Après des mois de luttes politiques parmi les factions musulmanes victorieuses, Goukouni est devenu le chef du gouvernement de transition de l'unité nationale (GUNT), un régime provisoire issu des efforts de l'OUA pour concilier le nombre toujours croissant de groupes scandinaux du Nord avec d'autres qui avaient commencé À émerger dans le sud. Les querelles ont rapidement paralysé la coalition et mené à de nouveaux combats en mars 1980, lorsque le ministre de la Défense Habre, un brillant mais impitoyable chef de faction de Toubou et autrefois chef de Goukouni, a tenté de vaincre militairement les autres dirigeants et de prendre le contrôle.

Goukouni et d'autres forces gouvernementales ont subi des pertes substantielles, et après Habre -nombre de 4 à 1- a commencé à prendre la haute main, le président tchadien a été contraint de demander la Libye pour l'aide directe. Les troupes libyennes sont intervenues en force en octobre 1980 et, deux mois plus tard, ont finalement poussé les rebelles de Habré hors de N'Djamena et les principaux centres de population dans la moitié nord du Tchad. Les Libyens ont gardé l'ordre jusqu'à ce que Goukouni leur demande de partir, et Tripoli, motivée en partie par la pression internationale, ordonne à ses forces de se retirer à la fin de 1981.

Des perspectives désespérées pour la stabilité
Après une année de calme relatif, le Tchad menace à nouveau de devenir le théâtre d'une lutte de pouvoir violente et libre pour tous. Habre est en mouvement, Goukouni lutte pour survivre, Acyl travaille contre les deux, et Kamoungue pèse soigneusement sa prochaine décision. Pendant ce temps, de nombreux dirigeants de moindre envergure (voir le tableau) jouent pour la position et la recherche de moyens pour faire face à la tempête à venir.

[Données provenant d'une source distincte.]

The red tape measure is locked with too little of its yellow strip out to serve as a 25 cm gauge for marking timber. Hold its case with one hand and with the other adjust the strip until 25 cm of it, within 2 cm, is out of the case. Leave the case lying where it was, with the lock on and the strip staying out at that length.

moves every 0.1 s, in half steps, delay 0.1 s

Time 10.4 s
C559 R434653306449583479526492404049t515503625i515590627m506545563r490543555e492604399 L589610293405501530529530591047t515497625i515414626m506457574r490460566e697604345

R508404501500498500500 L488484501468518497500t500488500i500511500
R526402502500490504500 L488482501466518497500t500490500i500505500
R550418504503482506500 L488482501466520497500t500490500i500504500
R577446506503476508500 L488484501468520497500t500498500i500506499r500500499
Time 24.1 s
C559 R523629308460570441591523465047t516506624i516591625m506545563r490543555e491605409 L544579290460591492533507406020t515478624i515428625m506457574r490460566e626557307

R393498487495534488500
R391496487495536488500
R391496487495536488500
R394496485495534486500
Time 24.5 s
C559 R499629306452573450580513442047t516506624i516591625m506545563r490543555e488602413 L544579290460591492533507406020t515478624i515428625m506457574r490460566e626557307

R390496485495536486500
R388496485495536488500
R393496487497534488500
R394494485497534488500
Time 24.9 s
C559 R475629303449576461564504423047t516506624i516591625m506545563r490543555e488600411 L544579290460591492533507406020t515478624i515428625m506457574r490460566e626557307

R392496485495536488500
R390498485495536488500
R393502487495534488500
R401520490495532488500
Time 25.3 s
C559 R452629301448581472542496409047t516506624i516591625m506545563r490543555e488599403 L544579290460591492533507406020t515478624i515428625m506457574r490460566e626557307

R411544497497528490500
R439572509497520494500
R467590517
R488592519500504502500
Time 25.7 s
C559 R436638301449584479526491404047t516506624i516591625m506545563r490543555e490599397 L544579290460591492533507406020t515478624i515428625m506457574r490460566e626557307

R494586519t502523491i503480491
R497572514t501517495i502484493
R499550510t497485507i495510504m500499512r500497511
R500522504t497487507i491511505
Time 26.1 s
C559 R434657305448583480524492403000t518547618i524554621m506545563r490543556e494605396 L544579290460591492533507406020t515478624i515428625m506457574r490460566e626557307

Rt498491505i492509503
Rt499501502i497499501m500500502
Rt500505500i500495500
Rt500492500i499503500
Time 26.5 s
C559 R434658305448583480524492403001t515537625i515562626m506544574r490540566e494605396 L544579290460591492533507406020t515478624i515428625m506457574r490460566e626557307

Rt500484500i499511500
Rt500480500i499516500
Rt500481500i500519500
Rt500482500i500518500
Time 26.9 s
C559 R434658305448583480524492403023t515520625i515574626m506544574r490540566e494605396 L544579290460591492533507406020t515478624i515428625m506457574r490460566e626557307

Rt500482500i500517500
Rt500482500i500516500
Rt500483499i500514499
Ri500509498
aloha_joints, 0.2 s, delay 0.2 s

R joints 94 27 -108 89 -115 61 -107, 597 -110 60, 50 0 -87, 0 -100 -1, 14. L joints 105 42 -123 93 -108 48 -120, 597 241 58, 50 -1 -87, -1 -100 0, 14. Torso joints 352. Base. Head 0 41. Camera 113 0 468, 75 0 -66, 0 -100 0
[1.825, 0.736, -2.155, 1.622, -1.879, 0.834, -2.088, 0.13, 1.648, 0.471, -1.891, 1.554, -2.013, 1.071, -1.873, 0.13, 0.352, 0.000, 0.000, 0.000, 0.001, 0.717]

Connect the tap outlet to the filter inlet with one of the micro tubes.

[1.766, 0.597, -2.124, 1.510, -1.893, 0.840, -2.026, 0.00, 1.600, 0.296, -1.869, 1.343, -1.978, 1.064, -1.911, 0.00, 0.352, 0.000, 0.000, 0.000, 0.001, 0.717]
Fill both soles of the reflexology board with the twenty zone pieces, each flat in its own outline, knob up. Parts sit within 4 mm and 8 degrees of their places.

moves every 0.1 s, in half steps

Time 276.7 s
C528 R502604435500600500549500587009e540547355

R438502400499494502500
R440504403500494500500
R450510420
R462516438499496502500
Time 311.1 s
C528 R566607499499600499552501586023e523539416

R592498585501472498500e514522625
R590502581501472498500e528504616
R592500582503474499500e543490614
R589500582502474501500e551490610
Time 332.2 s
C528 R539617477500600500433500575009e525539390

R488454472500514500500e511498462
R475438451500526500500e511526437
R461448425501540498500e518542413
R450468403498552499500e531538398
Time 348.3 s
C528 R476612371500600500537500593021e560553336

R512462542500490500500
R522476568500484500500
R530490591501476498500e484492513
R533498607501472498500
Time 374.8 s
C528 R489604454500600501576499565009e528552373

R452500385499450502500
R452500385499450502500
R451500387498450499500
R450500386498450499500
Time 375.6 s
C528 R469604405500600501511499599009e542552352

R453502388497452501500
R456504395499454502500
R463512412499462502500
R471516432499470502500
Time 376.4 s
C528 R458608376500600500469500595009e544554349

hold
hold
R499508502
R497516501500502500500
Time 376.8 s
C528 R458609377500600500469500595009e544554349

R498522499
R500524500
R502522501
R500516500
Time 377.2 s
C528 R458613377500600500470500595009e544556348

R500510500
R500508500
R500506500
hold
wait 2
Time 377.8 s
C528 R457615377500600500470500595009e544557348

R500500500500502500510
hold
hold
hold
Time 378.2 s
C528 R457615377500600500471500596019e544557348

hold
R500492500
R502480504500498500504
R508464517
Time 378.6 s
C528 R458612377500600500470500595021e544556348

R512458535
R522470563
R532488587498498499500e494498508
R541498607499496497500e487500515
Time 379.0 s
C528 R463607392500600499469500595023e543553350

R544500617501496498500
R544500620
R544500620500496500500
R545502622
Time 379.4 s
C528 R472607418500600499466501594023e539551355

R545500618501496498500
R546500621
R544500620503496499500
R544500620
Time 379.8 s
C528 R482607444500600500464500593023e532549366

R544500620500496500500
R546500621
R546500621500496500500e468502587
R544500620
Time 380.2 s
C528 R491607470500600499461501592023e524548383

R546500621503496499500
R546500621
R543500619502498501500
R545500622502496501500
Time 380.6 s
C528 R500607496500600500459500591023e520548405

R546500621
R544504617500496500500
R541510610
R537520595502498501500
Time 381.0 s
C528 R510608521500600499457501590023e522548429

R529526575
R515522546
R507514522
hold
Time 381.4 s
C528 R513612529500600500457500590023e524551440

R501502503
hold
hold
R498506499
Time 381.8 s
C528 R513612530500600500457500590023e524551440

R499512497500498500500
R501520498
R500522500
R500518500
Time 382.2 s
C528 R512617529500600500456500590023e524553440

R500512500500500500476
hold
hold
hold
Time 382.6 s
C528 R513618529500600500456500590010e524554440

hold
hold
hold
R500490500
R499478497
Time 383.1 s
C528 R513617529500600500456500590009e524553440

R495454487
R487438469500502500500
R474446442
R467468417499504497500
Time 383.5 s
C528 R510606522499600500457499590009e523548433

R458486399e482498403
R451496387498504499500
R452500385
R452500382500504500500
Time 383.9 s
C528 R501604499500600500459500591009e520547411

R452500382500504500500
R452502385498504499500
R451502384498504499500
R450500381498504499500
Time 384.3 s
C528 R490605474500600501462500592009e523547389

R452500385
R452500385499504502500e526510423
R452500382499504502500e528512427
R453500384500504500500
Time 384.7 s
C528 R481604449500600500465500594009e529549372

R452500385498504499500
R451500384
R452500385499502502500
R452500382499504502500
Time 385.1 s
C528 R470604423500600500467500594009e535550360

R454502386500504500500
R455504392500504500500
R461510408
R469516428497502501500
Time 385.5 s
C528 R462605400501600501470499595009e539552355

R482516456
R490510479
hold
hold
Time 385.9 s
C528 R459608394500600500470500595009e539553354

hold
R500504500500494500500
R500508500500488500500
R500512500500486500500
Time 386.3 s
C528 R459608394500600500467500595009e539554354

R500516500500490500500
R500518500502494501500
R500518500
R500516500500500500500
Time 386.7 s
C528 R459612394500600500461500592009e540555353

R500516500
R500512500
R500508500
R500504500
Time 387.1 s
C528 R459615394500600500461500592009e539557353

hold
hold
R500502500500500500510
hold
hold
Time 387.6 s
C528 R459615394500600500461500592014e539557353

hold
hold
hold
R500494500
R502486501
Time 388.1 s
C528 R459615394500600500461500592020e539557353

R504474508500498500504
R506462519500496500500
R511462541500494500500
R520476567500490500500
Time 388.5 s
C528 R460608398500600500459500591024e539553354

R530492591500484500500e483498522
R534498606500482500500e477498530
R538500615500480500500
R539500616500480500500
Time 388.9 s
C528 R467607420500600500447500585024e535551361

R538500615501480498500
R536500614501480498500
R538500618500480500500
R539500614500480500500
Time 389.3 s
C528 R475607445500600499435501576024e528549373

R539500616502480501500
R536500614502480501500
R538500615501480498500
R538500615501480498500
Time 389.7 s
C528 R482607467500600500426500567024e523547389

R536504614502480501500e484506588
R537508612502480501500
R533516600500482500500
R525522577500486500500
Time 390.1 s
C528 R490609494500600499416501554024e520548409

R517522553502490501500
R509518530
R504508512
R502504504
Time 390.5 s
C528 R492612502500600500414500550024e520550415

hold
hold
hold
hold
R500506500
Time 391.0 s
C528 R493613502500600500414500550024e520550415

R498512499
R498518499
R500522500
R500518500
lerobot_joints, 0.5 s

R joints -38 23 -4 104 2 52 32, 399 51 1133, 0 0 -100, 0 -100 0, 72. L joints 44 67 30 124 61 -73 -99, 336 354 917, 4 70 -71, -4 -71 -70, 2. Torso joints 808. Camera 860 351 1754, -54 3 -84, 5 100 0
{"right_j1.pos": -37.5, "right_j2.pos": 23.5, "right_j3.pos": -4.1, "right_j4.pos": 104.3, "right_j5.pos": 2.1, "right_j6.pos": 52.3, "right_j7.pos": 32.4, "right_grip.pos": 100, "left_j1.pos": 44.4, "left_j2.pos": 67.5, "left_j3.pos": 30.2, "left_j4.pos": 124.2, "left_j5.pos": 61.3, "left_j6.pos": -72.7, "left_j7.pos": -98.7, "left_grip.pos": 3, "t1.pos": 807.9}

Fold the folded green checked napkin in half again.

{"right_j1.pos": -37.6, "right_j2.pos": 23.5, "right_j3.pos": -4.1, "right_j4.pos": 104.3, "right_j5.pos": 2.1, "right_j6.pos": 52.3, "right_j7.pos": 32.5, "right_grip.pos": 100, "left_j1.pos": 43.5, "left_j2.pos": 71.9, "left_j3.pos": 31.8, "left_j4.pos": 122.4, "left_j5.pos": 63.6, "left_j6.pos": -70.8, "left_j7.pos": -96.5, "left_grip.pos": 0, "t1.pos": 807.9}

Les forces de maintien de la paix de l'OUA au Tchad ont lentement commencé à occuper des positions à l'extérieur de N'Djamena, mais elles sont réticentes à engager les rebelles de Habre ou à s'impliquer dans des querelles entre factions gouvernementales. Les unités de l'OUA sont donc susceptibles de s'avérer inefficaces si les combats majeurs continuent de se propager vers l'ouest. De même, il semble y avoir peu de choses que la France ou d'autres pays occidentaux peuvent faire par la pression diplomatique ou les incitations économiques pour arrêter la dernière dérive du Tchad vers des combats répandus et répandus.

Un retour à une guerre civile à part entière pourrait ouvrir la voie à une partition formelle. Le sud est politiquement et ethniquement plus cohérent que le nord et son économie agricole pourrait lui permettre de survivre sans le reste du pays. Cependant, le Nord resterait instable et les profondes ressentiments des divers groupes musulmans en feraient une cible attrayante pour une nouvelle ingérence du dirigeant libyen Kadhafi, qui a manifestement encore des projets sur la région.

L'espoir de contenir les tensions entre factions et d'empêcher un autre bouleversement repose en grande partie sur la façon dont le gouvernement tchadien traite Habré. Goukouni, Kamoungue et Acyl - malgré leur refus professé de négocier avec le chef rebelle - savent que s'ils ne peuvent pas l'arrêter militairement, ils devront essayer de l'accommoder politiquement. Ramener Habre dans le gouvernement, cependant, pourrait être aussi dangereux que le garder hors. Il ne se reposerait probablement pas longtemps dans une position subalterne s'il conclut une fois de plus que ses chances de prendre le contrôle du gouvernement étaient bonnes.

Si le régime de Goukouni allait désamorcer la menace d'une nouvelle guerre civile en faisant la paix avec Habré, son prochain ordre serait d'essayer d'intégrer toutes les différentes factions dans une armée nationale véritablement impartiale. Ensuite, les factions tchadiennes devraient se concentrer sur l'élaboration d'une forme plus efficace de gouvernement central. Une option pourrait être une structure fédérale, mettant en vedette des administrateurs régionaux ayant une autorité considérable sur les affaires locales, ce qui pourrait aider à apaiser les sentiments séparatistes et préserver un semblant d'unité nationale. Les perspectives de ces développements semblent éloignées, cependant, et la violence factionnelle est susceptible de rester la méthode préférée du Tchad de discours politique pour un certain temps à venir.